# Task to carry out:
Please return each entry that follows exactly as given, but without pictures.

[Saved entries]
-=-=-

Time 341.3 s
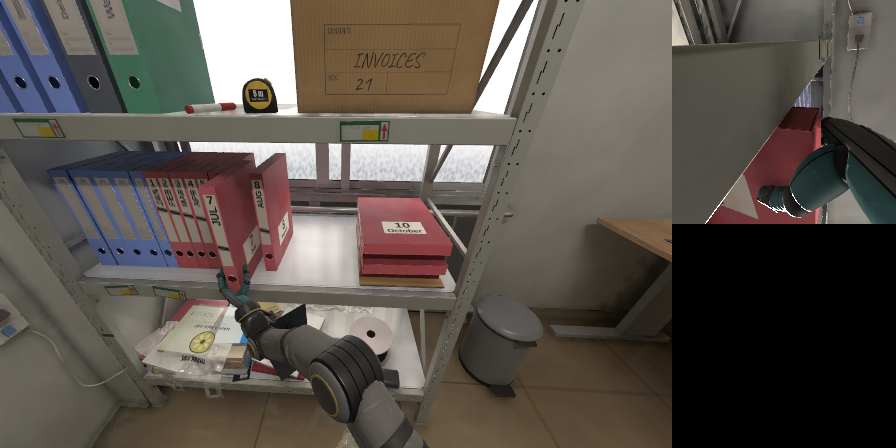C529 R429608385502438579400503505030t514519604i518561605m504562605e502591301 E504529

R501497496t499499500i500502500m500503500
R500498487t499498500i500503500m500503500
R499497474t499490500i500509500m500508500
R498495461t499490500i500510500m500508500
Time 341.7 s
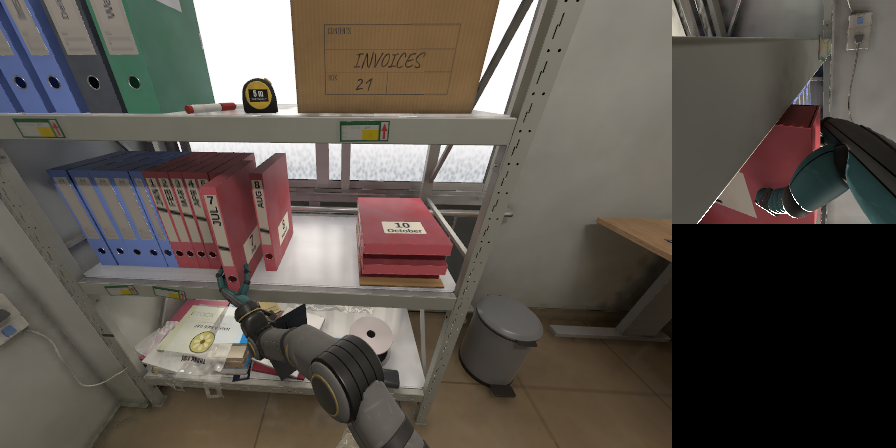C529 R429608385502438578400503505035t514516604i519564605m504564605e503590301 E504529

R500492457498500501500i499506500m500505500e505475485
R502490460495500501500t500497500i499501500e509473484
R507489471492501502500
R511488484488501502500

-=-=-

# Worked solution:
Time 341.3 s
C529 R429608385502438579400503505030t514519604i518561605m504562605e502591301 E504529

R501497496t499499500i500502500m500503500
R500498487t499498500i500503500m500503500
R499497474t499490500i500509500m500508500
R498495461t499490500i500510500m500508500
Time 341.7 s
C529 R429608385502438578400503505035t514516604i519564605m504564605e503590301 E504529

R500492457498500501500i499506500m500505500e505475485
R502490460495500501500t500497500i499501500e509473484
R507489471492501502500
R511488484488501502500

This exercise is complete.